Le poète et la cité : Léopold Sédar Senghor

C’est dans ce réel enchanteur, cette sorte de paradis magique animé par « des forces invisibles qui régissent l’univers », que va grandir le jeune Senghor. Jusqu’à l’âge de sept ans. Tout change alors : il doit quitter son « royaume d’enfance », laisser derrière lui son Joal natal avec « ses signares aux yeux surréels » et ses « fastes du couchant »,  pour aller vers une altérité radicale, celle du vaste monde. Il change de temporalité : le voilà au séminaire de Ngasobil, ensuite au collège Libermann de Dakar avant d’atterrir à Paris, au Lycée Louis le Grand.

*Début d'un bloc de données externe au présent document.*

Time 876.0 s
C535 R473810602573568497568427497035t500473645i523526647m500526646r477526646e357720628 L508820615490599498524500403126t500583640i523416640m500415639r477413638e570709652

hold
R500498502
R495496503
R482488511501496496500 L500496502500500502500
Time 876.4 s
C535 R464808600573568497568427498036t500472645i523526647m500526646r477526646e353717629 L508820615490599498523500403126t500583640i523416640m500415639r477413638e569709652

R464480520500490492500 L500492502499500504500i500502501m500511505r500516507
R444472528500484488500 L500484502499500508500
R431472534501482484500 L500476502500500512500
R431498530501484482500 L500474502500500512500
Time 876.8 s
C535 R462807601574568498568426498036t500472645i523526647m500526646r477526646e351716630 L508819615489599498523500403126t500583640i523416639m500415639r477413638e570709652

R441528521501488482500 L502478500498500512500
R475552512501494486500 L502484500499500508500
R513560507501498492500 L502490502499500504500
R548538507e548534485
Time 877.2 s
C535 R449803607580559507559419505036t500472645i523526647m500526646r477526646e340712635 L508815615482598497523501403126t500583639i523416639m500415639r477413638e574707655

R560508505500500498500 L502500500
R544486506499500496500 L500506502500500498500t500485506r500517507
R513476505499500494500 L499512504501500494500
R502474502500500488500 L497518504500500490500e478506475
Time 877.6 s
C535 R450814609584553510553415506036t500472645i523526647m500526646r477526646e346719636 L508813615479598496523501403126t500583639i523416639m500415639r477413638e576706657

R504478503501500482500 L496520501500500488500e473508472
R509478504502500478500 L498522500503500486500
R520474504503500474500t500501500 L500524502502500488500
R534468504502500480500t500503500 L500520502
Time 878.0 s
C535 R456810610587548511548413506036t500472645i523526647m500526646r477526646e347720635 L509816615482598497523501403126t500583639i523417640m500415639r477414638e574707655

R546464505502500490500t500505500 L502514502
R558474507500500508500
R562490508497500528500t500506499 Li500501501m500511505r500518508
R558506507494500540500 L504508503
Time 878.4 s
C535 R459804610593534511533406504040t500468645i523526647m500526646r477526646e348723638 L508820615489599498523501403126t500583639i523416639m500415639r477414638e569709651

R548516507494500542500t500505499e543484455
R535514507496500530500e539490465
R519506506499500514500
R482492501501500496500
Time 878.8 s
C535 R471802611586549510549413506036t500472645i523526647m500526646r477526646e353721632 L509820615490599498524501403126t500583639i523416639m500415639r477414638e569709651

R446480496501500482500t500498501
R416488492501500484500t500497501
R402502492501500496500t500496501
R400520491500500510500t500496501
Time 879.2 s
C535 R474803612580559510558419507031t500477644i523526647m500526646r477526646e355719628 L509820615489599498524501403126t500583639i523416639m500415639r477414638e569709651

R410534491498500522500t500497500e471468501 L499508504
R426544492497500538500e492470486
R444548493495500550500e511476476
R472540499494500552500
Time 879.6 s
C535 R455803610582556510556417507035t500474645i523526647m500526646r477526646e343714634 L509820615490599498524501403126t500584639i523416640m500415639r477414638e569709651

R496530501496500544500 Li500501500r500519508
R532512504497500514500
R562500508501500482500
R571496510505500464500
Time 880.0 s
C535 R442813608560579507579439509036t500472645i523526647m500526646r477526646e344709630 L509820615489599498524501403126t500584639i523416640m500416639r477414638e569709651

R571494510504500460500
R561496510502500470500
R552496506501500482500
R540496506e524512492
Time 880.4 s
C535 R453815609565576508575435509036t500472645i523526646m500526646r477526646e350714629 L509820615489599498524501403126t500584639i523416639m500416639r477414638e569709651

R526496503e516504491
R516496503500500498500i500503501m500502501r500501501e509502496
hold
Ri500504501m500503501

Dans son nouveau monde, il lit et relit les « grands classiques » de la littérature française mais aussi découvre la force profonde, hallucinante, magnétique de la poésie surréaliste, poésie en rupture avec les formes fixes de  l’esthétique dominante. Dans ce quartier latin qui a accueilli autrefois Rimbaud, Mallarmé, Verlaine ; il rencontre André Breton, Sartre et  Picasso. La complicité s’installe. Senghor : «  Je me rappelle de Picasso dans son appartement du quartier Saint Germain, qui en me reconduisant me disait : « il nous faut rester des sauvages ».   C’est toujours à Saint Germain que Senghor est également saisi au col par le swing de la poésie- jazz-blues des auteurs afro-américains. À travers le tempo « blue note » de Langston Hughes, Claude Mac Kay, Countee Cullen, Sterling Brown, Jean Toomer, il redécouvre le rythme primordial des poèmes-chants des trois poétesses de son Joal , ses « trois grâces » – comme il les surnommera – , ses trois muses, Koumba N’Diaye, Marône N’Diaye et Siga Diouf.